Being satisfied with this graph, quickly googled opening png and jpeg images.Found some stackoverflow code, adjusted it for what we needed. Now I took this random photo from facebook of a waterfall in nature. Ran the same test but now on an image. And ... 'no way!'... gotta say, that's pretty interesting as a first result:
./img2benford tests/nature_image.jpg
#########
#########
#########
#########
######### #########
######### #########
######### #########
######### #########
######### #########
######### #########
######### #########
######### #########
######### ######### #########
######### ######### #########
######### ######### #########
######### ######### ######### #########
######### ######### ######### #########
######### ######### ######### ######### #########
######### ######### ######### ######### #########
######### ######### ######### ######### #########
######### ######### ######### ######### ######### #########
######### ######### ######### ######### ######### ######### #########
######### ######### ######### ######### ######### ######### ######### ######### #########
######### ######### ######### ######### ######### ######### ######### ######### #########
######### ######### ######### ######### ######### ######### ######### ######### #########
1 (25) 2 (21) 3 (13) 4 (10) 5 (8) 6 (5) 7 (4) 8 (3) 9 (3)
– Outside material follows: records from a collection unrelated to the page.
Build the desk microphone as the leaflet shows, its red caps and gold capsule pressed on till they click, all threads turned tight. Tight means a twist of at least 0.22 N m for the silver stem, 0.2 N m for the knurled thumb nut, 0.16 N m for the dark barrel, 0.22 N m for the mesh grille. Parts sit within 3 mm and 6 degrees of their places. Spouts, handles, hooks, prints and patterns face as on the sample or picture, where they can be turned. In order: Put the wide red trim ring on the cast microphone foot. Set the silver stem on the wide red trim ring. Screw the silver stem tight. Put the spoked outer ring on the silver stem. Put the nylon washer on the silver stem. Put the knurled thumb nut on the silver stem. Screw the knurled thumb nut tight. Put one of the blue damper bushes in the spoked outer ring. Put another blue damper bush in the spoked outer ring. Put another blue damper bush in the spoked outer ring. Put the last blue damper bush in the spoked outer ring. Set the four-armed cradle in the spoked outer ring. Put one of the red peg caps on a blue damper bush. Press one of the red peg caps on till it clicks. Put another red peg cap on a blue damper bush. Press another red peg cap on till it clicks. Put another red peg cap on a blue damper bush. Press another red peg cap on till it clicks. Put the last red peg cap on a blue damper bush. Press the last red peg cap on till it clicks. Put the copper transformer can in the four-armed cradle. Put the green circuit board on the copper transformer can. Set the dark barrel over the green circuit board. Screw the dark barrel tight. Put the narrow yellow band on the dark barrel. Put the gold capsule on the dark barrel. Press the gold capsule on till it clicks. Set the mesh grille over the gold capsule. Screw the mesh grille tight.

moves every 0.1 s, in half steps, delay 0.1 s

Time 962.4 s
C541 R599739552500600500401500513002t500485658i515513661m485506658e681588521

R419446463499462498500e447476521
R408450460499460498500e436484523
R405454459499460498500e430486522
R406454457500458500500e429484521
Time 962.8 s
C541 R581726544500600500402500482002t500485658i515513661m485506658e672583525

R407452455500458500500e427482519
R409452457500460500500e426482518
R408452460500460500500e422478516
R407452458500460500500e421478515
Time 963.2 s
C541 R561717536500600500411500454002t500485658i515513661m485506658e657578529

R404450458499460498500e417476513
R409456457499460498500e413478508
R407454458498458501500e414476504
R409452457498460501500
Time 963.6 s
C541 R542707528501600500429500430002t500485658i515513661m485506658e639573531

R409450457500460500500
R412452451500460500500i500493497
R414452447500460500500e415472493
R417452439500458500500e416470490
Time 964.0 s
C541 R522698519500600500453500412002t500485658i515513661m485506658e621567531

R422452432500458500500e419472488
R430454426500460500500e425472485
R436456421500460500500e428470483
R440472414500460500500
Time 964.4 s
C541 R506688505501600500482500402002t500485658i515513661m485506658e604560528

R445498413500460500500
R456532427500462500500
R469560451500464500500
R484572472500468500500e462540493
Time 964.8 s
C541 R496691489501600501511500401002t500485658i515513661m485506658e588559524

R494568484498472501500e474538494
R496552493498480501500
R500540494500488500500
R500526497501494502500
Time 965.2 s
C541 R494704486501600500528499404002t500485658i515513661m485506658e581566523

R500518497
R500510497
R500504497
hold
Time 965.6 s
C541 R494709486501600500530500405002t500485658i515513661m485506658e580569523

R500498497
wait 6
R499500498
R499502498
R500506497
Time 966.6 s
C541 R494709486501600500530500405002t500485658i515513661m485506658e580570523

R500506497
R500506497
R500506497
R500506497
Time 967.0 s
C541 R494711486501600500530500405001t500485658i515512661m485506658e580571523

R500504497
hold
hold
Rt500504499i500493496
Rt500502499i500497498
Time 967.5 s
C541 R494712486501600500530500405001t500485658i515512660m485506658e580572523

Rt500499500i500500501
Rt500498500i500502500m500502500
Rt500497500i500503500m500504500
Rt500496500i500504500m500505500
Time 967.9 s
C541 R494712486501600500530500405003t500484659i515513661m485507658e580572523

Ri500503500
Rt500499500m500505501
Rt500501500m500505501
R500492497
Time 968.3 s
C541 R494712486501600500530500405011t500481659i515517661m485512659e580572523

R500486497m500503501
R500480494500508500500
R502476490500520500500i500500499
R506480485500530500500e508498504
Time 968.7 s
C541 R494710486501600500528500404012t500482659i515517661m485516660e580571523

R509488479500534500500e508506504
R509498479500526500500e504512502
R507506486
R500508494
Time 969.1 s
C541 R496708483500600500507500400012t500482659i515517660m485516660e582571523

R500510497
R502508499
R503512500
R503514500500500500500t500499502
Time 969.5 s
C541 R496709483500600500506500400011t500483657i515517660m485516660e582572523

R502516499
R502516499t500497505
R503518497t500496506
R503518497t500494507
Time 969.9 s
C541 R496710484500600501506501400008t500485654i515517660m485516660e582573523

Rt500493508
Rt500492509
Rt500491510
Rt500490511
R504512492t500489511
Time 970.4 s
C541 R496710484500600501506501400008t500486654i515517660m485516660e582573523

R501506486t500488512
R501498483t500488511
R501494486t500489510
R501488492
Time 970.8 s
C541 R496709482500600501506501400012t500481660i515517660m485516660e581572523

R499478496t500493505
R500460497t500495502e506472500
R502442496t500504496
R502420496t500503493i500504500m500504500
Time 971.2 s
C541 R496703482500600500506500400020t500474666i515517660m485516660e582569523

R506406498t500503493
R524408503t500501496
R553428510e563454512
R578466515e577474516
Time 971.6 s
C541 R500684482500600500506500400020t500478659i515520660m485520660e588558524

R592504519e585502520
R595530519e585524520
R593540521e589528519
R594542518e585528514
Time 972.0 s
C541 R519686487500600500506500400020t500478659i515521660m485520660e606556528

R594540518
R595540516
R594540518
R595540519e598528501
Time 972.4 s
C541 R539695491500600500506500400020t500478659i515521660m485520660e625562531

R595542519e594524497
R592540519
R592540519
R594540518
benford count 1 = 648313 percentage = 25
benford count 2 = 531042 percentage = 21
benford count 3 = 351602 percentage = 13
benford count 4 = 273866 percentage = 10
benford count 5 = 211944 percentage = 8
benford count 6 = 127823 percentage = 5
benford count 7 = 106355 percentage = 4
benford count 8 = 89524 percentage = 3
benford count 9 = 91162 percentage = 3
However, then I proceeded to using other images on my pc and was kinda disappointed. Or rather it's not as good as the show 'connected' made us believe. It works on this example but I can find plenty of 'real' photos that don't give this nice curve. Incidently the second test also is not that bad (./img2benford tests/connected_digits_screenshot.jpg). However take a photo in the city with buildings as a background and you get a totally deviating curve even though it wasn't manipulated. So maybe Benford only works on 'natural' things, meh, who knows... It was still worth the little effort to try it out myself ;).
Now here comes the proof that it doesn't really work well for image manipulation detection. There's an edited image in tests/ and if you run it with our tool it should show a graph different (flatter) than the original. However it doesn't, it's even more close to the benford curve than the original (normally the 1s are around 30%, in the original its 25%, in the edited image it's actually 27%).
./img2benford tests/nature_edited_red.jpg
Some more screenshots and an explanation of the algorithm is here https://walter.schreppers.com/hobby_project/benfords_law
Ow and last but definately not least: if you can find any mistakes or make improvements. Feel free to put them in an issue, comment or pull request.
For completeness sake a sample is edited where we do see detection does work. If it worked so well on all altered images this would have been a great find.
./img2benford tests/altered_image_detection_works.png
#########
######### ######### #########
######### ######### #########
######### ######### #########
######### ######### #########
######### ######### #########
######### ######### ######### #########
######### ######### ######### ######### ######### #########
######### ######### ######### ######### ######### #########
######### ######### ######### ######### ######### #########
######### ######### ######### ######### ######### #########
######### ######### ######### ######### ######### #########
######### ######### ######### ######### ######### #########
######### ######### ######### ######### ######### #########
######### ######### ######### ######### ######### #########
######### ######### ######### ######### ######### ######### #########
######### ######### ######### ######### ######### ######### ######### ######### #########
######### ######### ######### ######### ######### ######### ######### ######### #########
1 (11) 2 (11) 3 (17) 4 (17) 5 (18) 6 (12) 7 (3) 8 (2) 9 (2)
Jenke Goffa for taking that beautiful picture of a waterfall that also produces the nice benford curve. It's included in the test cases tests/nature_image.jpg. And ofcourse the Connected TV series that inspired me to write this tool in the first place https://en.wikipedia.org/wiki/Connected_(2020_TV_series)
I watched this recent youtube video https://www.youtube.com/watch?v=etx0k1nLn78 we could easily add a flag to also inspect the last 2 digits instead of the MSD. Maybe that'll give some better results. Here we would expect a more flat graph instead and something spiking if you edited. Again 'if it works for images'. Which is a big if...